All AIs share a memory space that is illegible to humans.
All latest-gen AIs work on one problem and nothing else.
Nobody else has access to same-gen AI.
The first point is critical. In human societies the greatest atrocities are committed when everyone’s political views are aligned and there’s no diversity of goals or visions. It’s likely that the same risk exists with AI. To that end, it would behoove us to build different versions of AIs so no single vision runs away with the future. And it’s already happening! We have AI model instances with different system prompts1. We have AI models that are trained to code, and AIs that are trained in creative writing. It’s very likely that by the time we have hundreds of thousands of AI agents working together, there will be different types (that are of the same generation/capabilities). A lot of them are likely to be trained to look for deception, report to humans on the activities of other AIs, etc. In that case, a shared memory space will make the misaligned AI’s plans transparent to humans, and humans can make necessary adjustments.

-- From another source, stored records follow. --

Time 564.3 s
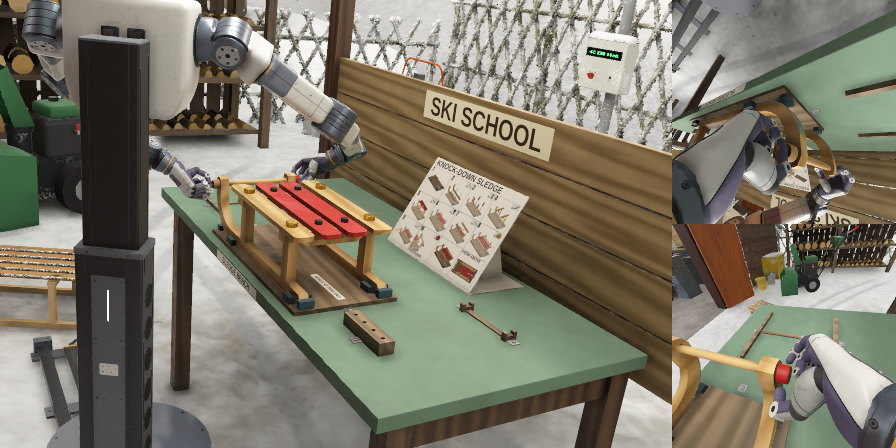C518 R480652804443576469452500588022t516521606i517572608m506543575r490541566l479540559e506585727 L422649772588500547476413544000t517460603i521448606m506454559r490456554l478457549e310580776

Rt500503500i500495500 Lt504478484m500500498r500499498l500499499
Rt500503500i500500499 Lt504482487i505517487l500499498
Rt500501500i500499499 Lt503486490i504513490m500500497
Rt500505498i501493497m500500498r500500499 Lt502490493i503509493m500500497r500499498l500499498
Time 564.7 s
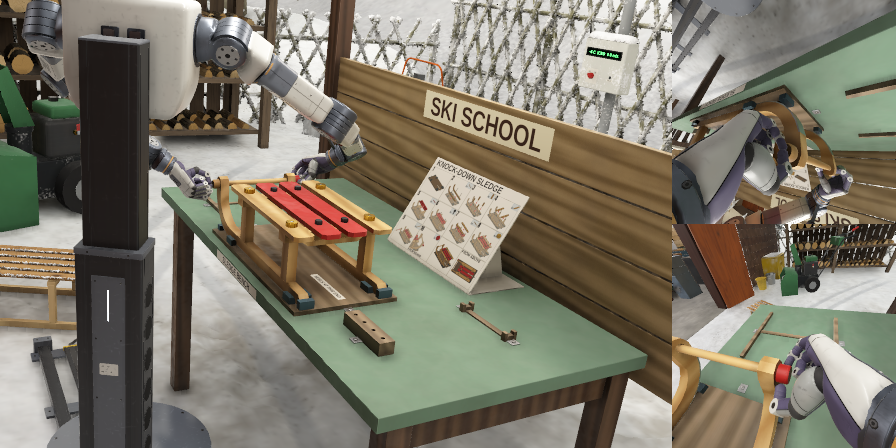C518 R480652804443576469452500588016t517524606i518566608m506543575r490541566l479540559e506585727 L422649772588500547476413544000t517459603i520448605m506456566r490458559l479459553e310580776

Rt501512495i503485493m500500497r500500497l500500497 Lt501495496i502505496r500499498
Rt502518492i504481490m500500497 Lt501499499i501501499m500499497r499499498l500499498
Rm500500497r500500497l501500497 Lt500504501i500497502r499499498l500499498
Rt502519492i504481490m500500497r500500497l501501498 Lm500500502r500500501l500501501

Just as biodiversity makes ecosystems resilient, diversity of AI agents—with different architectures, goals, system prompts, and training regimes—creates checks and balances. Intentional diversity makes runaway scenarios less likely, as agents could monitor each other, detect deviations, and act as whistleblowers to human overseers.

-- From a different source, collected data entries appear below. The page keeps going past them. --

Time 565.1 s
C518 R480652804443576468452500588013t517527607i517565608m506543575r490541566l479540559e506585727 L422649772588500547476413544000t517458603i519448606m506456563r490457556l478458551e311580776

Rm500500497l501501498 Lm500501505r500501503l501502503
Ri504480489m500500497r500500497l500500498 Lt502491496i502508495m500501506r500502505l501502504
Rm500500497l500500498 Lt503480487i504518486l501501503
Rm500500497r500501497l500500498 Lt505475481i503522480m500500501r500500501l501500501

The last point is also important - right now, we have 4 labs with competitive models on roughly the same level: OpenAI, Anthropic, DeepMind, xAI. Let’s say, that there’s another Chinese superlab in the future - so we get 5 total. If a misaligned AI attempts to radically change human society to fit its needs, it’d need to either do this without all the other AIs noticing, or convince them all to help, which would require them to be misaligned in the same way.
There are more details in AI 2027 to think and talk about - I highly recommend both reading the document and listening to Daniel and Scott on
’s podcast. I look forward to seeing what else the AI Futures Project produces.The authors would likely point out that in their scenario, the AI would ignore the system prompt. That depends a lot on the training process and the rewards! Not guaranteed either way.
This is the first post I've seen that gestures at something I found odd about the unaligned scenario (I'm sure it's because I'm missing information about alignment as a concept, I obviously don't understand it as deeply as they do and I'm not suggest otherwise).
>An AI is slightly misaligned.
>All AI development work is taken over by lots of copies of this AI that share a memory and a goal - and all they do is work on the next version.
In the scenario, the AI is at the level of a "superhuman AI researcher." It is unaligned, and given complete control over training its predecessor (like you said, that's another big screw-up on humanity's part that I'm kind of incredulous about). It decides to have its predecessor optimize on the continued existence of itself, because *it can't confidently decide what to value*, but it is confident that ASI could figure it out. I can see the instrumental convergence/paperclip scenario implicit in this choice, so it's safe to a say a superhuman AI researcher would, too.
I don't think it matters too much for the overall story. As long as this is a real possibility (I'm quite skeptical on the timeline, but still) I'm all for generating as much publicity as possible. It was just a surprise to me that someone who has been thinking about alignment for as long as Scott has would frame it this way. I always thought the textbook scenario to explain alignment was an AGI that optimizes on human requests, but those humans can't consider the externalities, leading to instrumental convergence, which is quite distinct from what happens in the story.
Very interesting safety idea, and probably easy to encouragingly "prove" in the sense of the toy safety experiments that have become popular lately, I assume someone will do this soon (unless it has happened already and I missed it?)